If you already have an AWS account, you can connect to the AWS console, click on the search bar at the top, enter Lookout for Metrics in the services section, and click on Amazon Lookout for Metrics to bring up the landing page of the service console.

To create an AWS account and log in to the Amazon Lookout for Metrics console, you can refer to the Technical requirements section of Chapter 2, An Overview of Amazon Forecast.

You are now ready to use Amazon Lookout for Metrics!

Preparing a dataset for anomaly detection purposes

Throughout this chapter and the next one, we are going to focus on an e-commerce dataset in which we will detect potential anomalies and identify some root causes to help us investigate the problems and deliver a faster route to remediation.
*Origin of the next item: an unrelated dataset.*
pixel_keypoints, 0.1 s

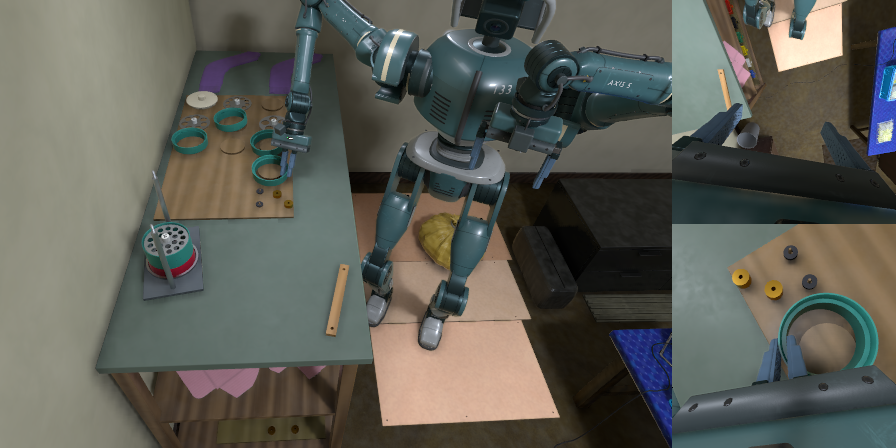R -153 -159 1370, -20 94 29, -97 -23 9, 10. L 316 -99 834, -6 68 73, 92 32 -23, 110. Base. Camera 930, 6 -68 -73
In the sub-sections that follow, we are going to look at the following steps in detail:

  1. Download the e-commerce dataset and split your data into a training dataset (that you will use for backtesting purposes) and a testing dataset (that you will use to monitor simulated live data to understand how the continuous mode of Amazon Lookout for Metrics works).
  2. Upload your prepared CSV files to Amazon Simple Store Service (S3) for storage. Amazon S3 lets you store files and is often used as a file datastore for many AWS services such as Amazon Lookout for Metrics.
  3. Authorize Amazon Lookout for Metrics to access your data in Amazon S3. This is optional as you can let Amazon Lookout for Metrics do it for you while you ingest new data. However, this will give you better control over the authorization aspects and can help you debug permission errors in your future work with Amazon Lookout for Metrics.
  4. Use backtesting to train a detector on your dataset and switch to continuous mode to monitor live data.

Let's now start by downloading the dataset and getting an overview of its content.

Collecting the dataset

We are going to use the following dataset as an e-commerce dataset hosted by AWS on the Amazon Lookout for Metrics GitHub samples repository:

https://github.com/aws-samples/amazon-lookout-for-metrics-samples/blob/main/workshops/RI2021/ml_ops/datasets/ecommerce.zip.

Once unzipped, this archive contains both a dataset to be used for backtesting purposes (input.csv) and a live folder structured in a way that Amazon Lookout for Metrics can understand it to detect anomalies in it.

Note

At the time of writing this book, the demonstration live data extends until the end of February 2022. This dataset is regularly updated by the maintainers of this repository and should be updated regularly to ensure that the demo content you can find in this location stays up to date.

The backtest part of this dataset contains the number of daily views and revenue for a fictitious e-commerce website that sells globally. The data included exposes the number of views and revenue for each marketplace (organized by country code) and for each consumer platform (web, mobile app, or mobile web). The backtest data is available from 2021-01-01 to 2022-01-18. Here, for instance, is the revenue collected for the US marketplace from mobile web customers:

Figure 14.1 – Revenue from mobile web customers for the US market

Figure 14.1 – Revenue from mobile web customers for the US market

Within this synthetic dataset, you will notice some artificial anomalies have been added here and there (for instance, around 2021-02-07 on the preceding plot). This dataset is ready to be ingested in Amazon Lookout for Metrics. Let's start by uploading it to Amazon S3.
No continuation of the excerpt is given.